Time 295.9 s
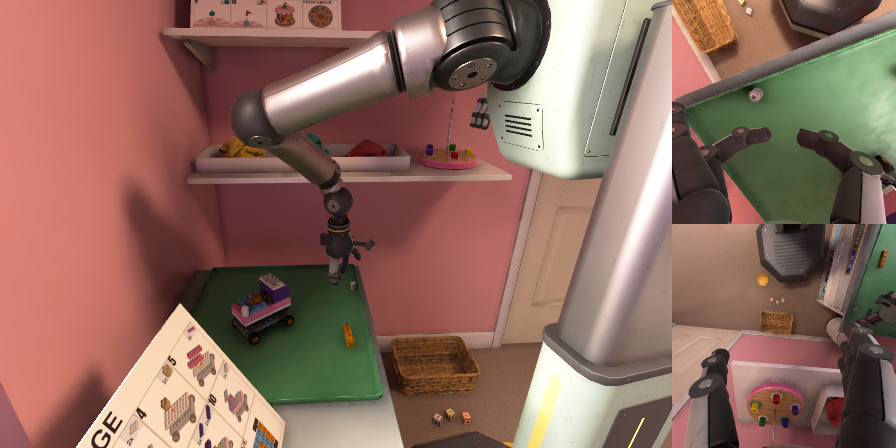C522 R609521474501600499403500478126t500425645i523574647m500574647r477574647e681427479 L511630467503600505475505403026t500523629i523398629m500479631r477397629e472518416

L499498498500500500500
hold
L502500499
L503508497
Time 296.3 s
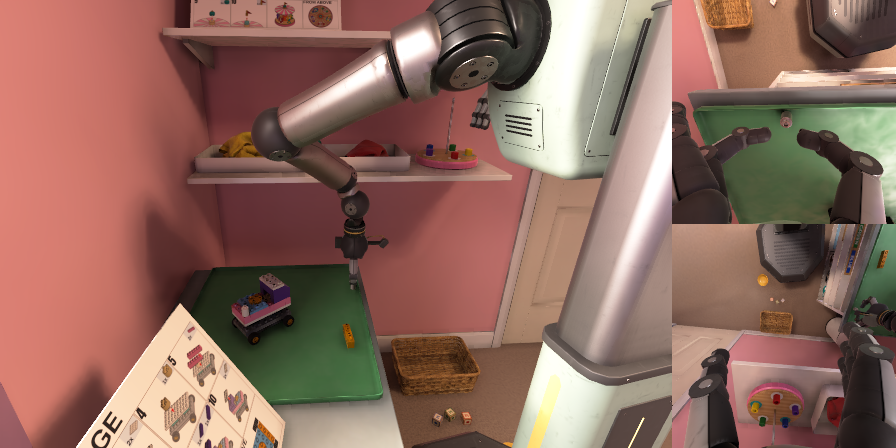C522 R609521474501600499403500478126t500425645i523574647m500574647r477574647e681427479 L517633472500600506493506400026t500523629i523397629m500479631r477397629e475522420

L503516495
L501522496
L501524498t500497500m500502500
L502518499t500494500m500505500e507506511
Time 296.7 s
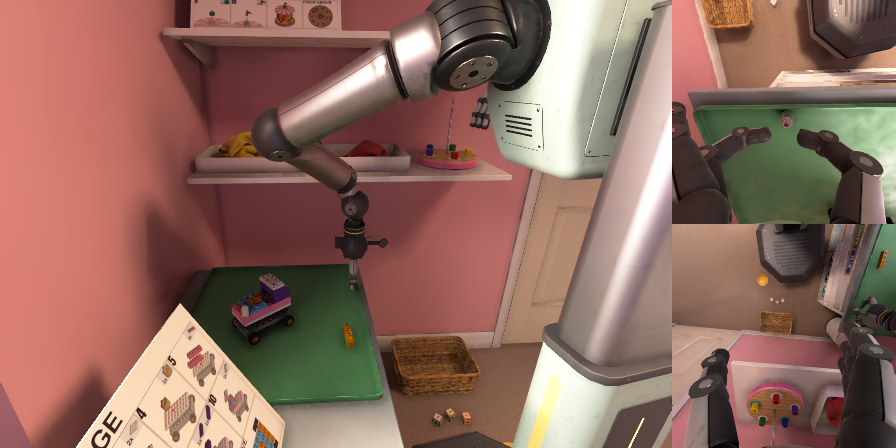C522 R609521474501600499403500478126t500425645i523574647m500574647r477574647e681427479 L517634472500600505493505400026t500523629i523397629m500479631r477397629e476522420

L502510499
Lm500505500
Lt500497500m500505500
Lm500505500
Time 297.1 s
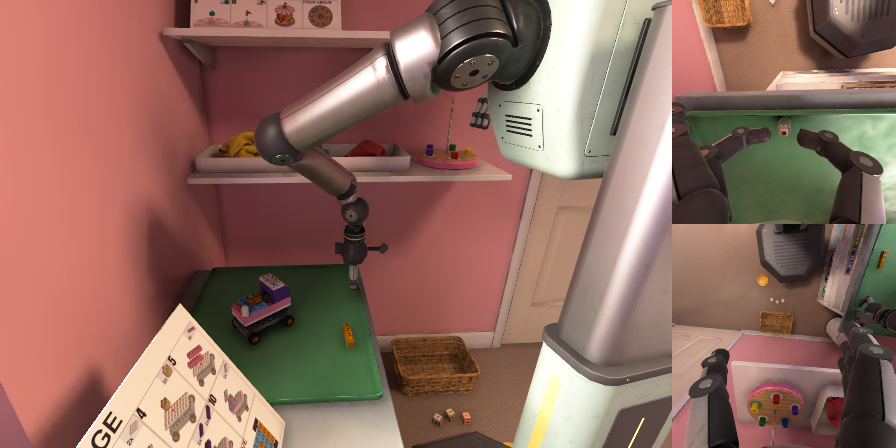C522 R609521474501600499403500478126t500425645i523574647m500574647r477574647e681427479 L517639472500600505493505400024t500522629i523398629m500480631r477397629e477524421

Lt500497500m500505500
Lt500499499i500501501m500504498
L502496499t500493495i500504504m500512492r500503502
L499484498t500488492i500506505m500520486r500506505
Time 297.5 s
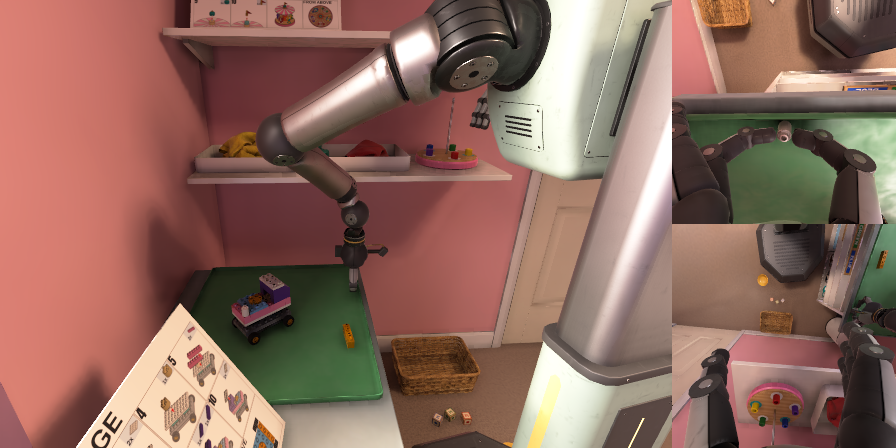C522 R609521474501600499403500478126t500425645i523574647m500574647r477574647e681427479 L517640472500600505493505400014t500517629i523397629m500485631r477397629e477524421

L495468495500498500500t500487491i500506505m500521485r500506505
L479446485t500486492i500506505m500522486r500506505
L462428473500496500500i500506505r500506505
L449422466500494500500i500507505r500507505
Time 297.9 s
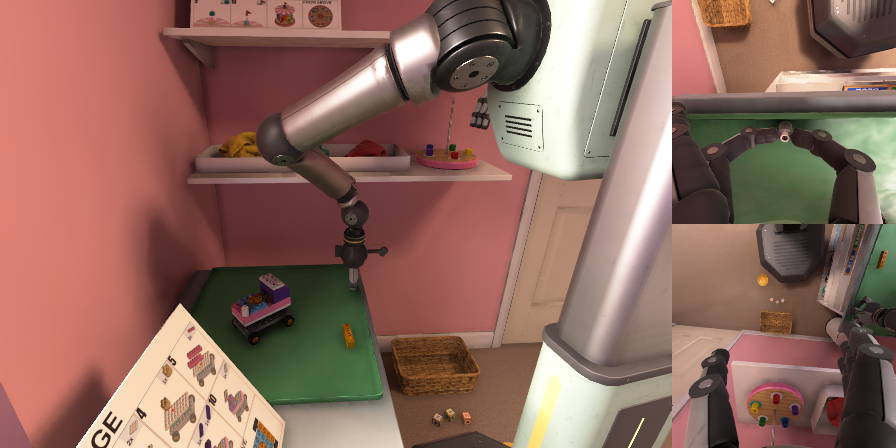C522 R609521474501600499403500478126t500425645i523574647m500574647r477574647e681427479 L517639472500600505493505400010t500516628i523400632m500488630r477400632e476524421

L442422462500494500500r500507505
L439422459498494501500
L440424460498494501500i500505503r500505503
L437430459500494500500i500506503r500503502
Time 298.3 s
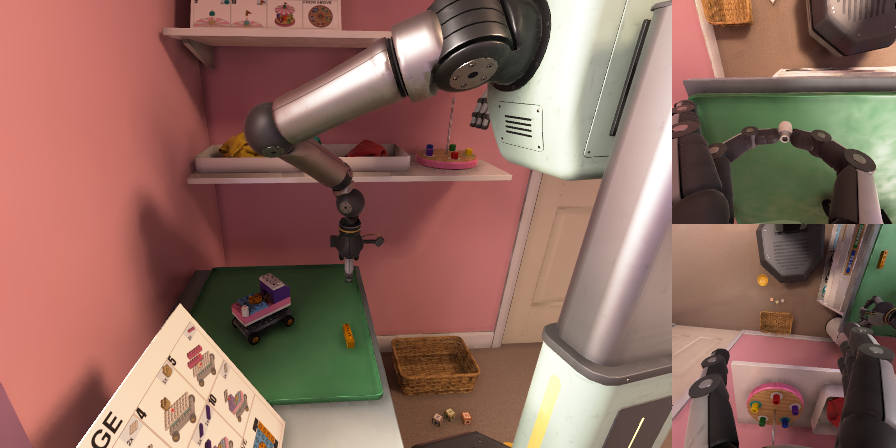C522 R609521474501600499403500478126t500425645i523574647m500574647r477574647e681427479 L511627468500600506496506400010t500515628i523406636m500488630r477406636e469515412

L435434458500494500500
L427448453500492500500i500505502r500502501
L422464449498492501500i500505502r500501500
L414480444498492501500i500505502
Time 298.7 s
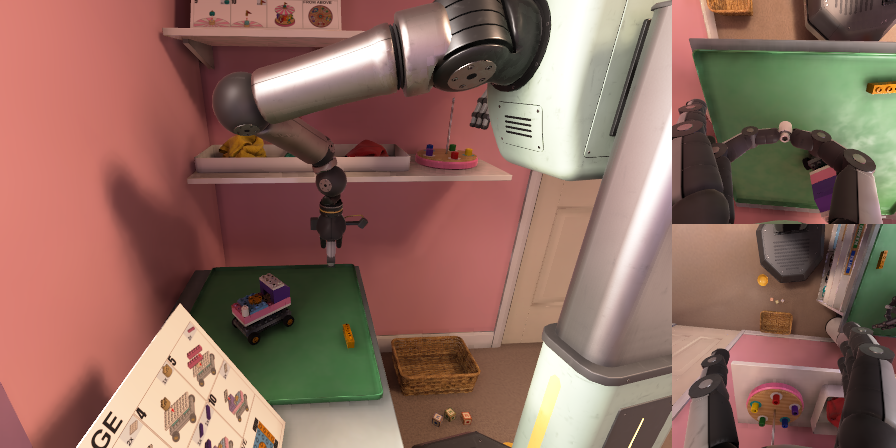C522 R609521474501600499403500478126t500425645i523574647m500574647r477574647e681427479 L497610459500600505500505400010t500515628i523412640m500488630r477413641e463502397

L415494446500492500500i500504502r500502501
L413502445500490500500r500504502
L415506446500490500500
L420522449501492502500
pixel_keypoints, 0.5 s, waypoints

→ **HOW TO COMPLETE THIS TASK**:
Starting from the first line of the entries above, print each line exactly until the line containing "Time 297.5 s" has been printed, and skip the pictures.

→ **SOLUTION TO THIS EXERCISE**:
Time 295.9 s
C522 R609521474501600499403500478126t500425645i523574647m500574647r477574647e681427479 L511630467503600505475505403026t500523629i523398629m500479631r477397629e472518416

L499498498500500500500
hold
L502500499
L503508497
Time 296.3 s
C522 R609521474501600499403500478126t500425645i523574647m500574647r477574647e681427479 L517633472500600506493506400026t500523629i523397629m500479631r477397629e475522420

L503516495
L501522496
L501524498t500497500m500502500
L502518499t500494500m500505500e507506511
Time 296.7 s
C522 R609521474501600499403500478126t500425645i523574647m500574647r477574647e681427479 L517634472500600505493505400026t500523629i523397629m500479631r477397629e476522420

L502510499
Lm500505500
Lt500497500m500505500
Lm500505500
Time 297.1 s
C522 R609521474501600499403500478126t500425645i523574647m500574647r477574647e681427479 L517639472500600505493505400024t500522629i523398629m500480631r477397629e477524421

Lt500497500m500505500
Lt500499499i500501501m500504498
L502496499t500493495i500504504m500512492r500503502
L499484498t500488492i500506505m500520486r500506505
Time 297.5 s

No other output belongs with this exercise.